TrainingTestDegradation
Tests if model performance degradation between training and test datasets exceeds a predefined threshold.
Purpose: The ‘TrainingTestDegradation’ class serves as a test to verify that the degradation in performance between the training and test datasets does not exceed a predefined threshold. This test serves as a measure to check the model’s ability to generalize from its training data to unseen test data. It assesses key classification metric scores such as accuracy, precision, recall and f1 score, to verify the model’s robustness and reliability.

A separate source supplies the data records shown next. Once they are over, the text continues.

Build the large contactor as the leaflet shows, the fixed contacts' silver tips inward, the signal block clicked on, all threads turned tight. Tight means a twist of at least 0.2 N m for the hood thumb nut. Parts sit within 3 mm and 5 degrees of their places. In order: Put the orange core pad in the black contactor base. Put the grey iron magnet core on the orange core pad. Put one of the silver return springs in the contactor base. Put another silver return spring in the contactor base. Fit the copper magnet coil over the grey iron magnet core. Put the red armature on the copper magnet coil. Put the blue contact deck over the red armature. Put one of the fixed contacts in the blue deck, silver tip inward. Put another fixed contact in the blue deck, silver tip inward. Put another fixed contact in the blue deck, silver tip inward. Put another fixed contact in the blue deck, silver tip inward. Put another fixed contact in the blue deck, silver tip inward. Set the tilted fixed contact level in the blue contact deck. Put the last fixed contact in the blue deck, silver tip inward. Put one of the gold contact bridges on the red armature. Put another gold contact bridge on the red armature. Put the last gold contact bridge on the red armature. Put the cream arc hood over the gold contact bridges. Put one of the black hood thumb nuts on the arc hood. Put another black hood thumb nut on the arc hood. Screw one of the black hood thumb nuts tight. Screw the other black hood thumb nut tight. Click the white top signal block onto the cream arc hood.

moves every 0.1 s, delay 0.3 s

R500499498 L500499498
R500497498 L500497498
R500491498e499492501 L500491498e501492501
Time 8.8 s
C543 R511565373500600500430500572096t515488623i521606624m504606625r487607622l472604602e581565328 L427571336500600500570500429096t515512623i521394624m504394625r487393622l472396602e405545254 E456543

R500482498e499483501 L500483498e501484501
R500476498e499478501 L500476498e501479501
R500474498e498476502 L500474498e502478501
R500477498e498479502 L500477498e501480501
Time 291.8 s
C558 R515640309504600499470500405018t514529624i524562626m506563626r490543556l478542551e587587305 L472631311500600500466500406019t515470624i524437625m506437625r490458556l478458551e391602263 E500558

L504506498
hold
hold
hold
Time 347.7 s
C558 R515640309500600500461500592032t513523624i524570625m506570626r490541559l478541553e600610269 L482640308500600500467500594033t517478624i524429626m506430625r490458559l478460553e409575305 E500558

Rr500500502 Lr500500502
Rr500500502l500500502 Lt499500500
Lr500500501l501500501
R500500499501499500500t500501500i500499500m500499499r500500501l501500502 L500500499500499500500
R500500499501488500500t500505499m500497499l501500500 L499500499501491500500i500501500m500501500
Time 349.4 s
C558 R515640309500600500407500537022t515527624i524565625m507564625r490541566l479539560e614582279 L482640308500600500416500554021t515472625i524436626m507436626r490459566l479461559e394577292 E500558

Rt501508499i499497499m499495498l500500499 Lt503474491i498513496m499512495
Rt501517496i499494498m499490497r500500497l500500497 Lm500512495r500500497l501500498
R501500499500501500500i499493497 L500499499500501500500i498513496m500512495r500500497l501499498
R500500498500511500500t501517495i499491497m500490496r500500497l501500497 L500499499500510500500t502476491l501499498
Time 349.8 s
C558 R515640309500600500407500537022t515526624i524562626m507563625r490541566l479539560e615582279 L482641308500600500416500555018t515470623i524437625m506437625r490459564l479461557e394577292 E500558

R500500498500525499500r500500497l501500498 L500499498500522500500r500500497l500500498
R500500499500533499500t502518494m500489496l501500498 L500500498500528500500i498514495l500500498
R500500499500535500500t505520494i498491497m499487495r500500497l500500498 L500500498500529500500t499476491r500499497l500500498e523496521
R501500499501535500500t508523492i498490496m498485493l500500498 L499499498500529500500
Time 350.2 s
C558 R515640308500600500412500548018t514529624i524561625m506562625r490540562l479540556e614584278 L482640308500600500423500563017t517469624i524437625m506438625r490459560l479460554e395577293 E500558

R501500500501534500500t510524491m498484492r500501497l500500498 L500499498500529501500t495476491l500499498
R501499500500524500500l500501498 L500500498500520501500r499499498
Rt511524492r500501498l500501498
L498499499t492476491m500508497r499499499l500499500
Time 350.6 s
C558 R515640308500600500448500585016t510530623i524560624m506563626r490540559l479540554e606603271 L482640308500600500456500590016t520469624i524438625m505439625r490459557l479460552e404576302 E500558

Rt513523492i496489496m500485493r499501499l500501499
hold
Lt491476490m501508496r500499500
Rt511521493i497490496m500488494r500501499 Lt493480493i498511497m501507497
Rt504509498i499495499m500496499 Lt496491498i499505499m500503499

Test Mechanism: The code applies several predefined metrics including accuracy, precision, recall and f1 scores to the model’s predictions for both the training and test datasets. It calculates the degradation as the difference between the training score and test score divided by the training score. The test is considered successful if the degradation for each metric is less than the preset maximum threshold of 10%. The results are summarized in a table showing each metric’s train score, test score, degradation percentage, and pass/fail status.
Signs of High Risk: - A degradation percentage that exceeds the maximum allowed threshold of 10% for any of the evaluated metrics. - A high difference or gap between the metric scores on the training and the test datasets. - The ‘Pass/Fail’ column displaying ‘Fail’ for any of the evaluated metrics.
Strengths: - This test provides a quantitative measure of the model’s ability to generalize to unseen data, which is key for predicting its practical real-world performance. - By evaluating multiple metrics, it takes into account different facets of model performance and enables a more holistic evaluation. - The use of a variable predefined threshold allows the flexibility to adjust the acceptability criteria for different scenarios.
Limitations: - The test compares raw performance on training and test data, but does not factor in the nature of the data. Areas with less representation in the training set, for instance, might still perform poorly on unseen data. - It requires good coverage and balance in the test and training datasets to produce reliable results, which may not always be available. - The test is currently only designed for classification tasks.